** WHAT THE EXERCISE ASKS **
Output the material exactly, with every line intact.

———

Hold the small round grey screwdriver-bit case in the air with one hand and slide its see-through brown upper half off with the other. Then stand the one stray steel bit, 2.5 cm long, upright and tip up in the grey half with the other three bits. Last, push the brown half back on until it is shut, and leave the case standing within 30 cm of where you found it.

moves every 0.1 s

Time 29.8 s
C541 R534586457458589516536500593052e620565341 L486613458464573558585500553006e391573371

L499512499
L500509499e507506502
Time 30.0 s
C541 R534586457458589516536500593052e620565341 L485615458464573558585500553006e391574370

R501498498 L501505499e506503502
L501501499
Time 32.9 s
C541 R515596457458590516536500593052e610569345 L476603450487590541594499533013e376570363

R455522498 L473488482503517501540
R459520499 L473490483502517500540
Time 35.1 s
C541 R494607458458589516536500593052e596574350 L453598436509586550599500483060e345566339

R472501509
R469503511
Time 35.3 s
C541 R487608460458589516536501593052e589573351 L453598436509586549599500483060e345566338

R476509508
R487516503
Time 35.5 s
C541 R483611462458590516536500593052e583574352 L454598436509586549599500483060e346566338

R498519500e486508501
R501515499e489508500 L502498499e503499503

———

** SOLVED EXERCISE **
Hold the small round grey screwdriver-bit case in the air with one hand and slide its see-through brown upper half off with the other. Then stand the one stray steel bit, 2.5 cm long, upright and tip up in the grey half with the other three bits. Last, push the brown half back on until it is shut, and leave the case standing within 30 cm of where you found it.

moves every 0.1 s

Time 29.8 s
C541 R534586457458589516536500593052e620565341 L486613458464573558585500553006e391573371

L499512499
L500509499e507506502
Time 30.0 s
C541 R534586457458589516536500593052e620565341 L485615458464573558585500553006e391574370

R501498498 L501505499e506503502
L501501499
Time 32.9 s
C541 R515596457458590516536500593052e610569345 L476603450487590541594499533013e376570363

R455522498 L473488482503517501540
R459520499 L473490483502517500540
Time 35.1 s
C541 R494607458458589516536500593052e596574350 L453598436509586550599500483060e345566339

R472501509
R469503511
Time 35.3 s
C541 R487608460458589516536501593052e589573351 L453598436509586549599500483060e345566338

R476509508
R487516503
Time 35.5 s
C541 R483611462458590516536500593052e583574352 L454598436509586549599500483060e346566338

R498519500e486508501
R501515499e489508500 L502498499e503499503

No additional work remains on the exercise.